Un album terminé et un autre en route, Steven Levac est maintenant un artiste country à part entière. Ayant débuté comme rockeur gothique autoproclamé, il n’aurait jamais pensé qu’il chanterait avec un chapeau de cowboy.
« Je n’ai pas d’autre choix que de me considérer comme un artiste country maintenant, a-t-il confirmé en riant. J’ai toujours aimé la musique country, mais c’est, en quelque sorte, arrivé par accident. »

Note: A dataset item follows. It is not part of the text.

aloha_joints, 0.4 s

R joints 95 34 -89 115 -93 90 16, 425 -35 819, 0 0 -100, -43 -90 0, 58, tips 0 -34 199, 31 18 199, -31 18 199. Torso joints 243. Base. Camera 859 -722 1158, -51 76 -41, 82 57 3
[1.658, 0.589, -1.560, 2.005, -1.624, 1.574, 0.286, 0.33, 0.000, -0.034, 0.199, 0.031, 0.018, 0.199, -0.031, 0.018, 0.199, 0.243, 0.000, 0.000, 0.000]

Le deuxième single de M. Levac, Dans ma boite de truck, a fait de sa carrière musicale une certitude, celle de Conway Twitty et non d’Axel Rose. Cette chanson pop-country, hymne classique des routes de campagne, de la consommation de bière et des camionnettes, a été écoutée près de 50 000 fois sur les plateformes de streaming.

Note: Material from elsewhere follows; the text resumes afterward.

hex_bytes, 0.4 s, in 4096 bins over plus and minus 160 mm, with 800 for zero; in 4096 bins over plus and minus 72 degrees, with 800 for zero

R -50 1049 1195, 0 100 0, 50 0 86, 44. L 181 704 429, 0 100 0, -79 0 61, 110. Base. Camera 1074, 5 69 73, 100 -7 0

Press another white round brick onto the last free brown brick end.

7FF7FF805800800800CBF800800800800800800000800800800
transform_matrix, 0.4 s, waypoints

Grâce à ce succès, Steven Levac se produit devant des foules encore plus grandes que celles de ses années d’adolescence, et ce, partout au Québec.
« Je suis béni vous savez, comme si tout n’avait pas été parfait toute ma vie, parce que tout le monde a ses hauts et ses bas, a-t-il confié. Mais en ce moment, c’est une bonne chose et je ne fais qu’en profiter. »
L’engagement de rester occupé
Après un album et un autre EP en anglais, M. Levac n’a pas l’intention d’arrêter la musique de sitôt. Même si l’immobilier le tient occupé, il se produit les weekends et continue d’écrire des chansons pendant ses temps libres. Pour l’instant, rien ne le ralentit.
Alors qu’il lui reste de nombreuses années à passer dans l’immobilier, il continue à faire de la musique comme un plan de semi-retraite. Lorsque le jour viendra où il transmettra son entreprise immobilière à son fils, M. Levac continuera à jouer et à enregistrer de la musique, aussi longtemps qu’il le pourra.
« Je vais continuer à travailler et à rêver. Ce sont les rêves qui vous font avancer, a-t-il affirmé. J’ai toujours rêvé de jouer dans un film. Et je vous promets que je trouverai un moyen de le faire dans les dix prochaines années. »
Mais en attendant de le voir sur le grand écran, vous le verrez sur ses panneaux d’affichage aux alentours de Hawkesbury, en costume-cravate le soir du Nouvel An, vous l’entendrez sur votre radio et vous le trouverez en train de travailler sur son prochain album à Pleasant Corners.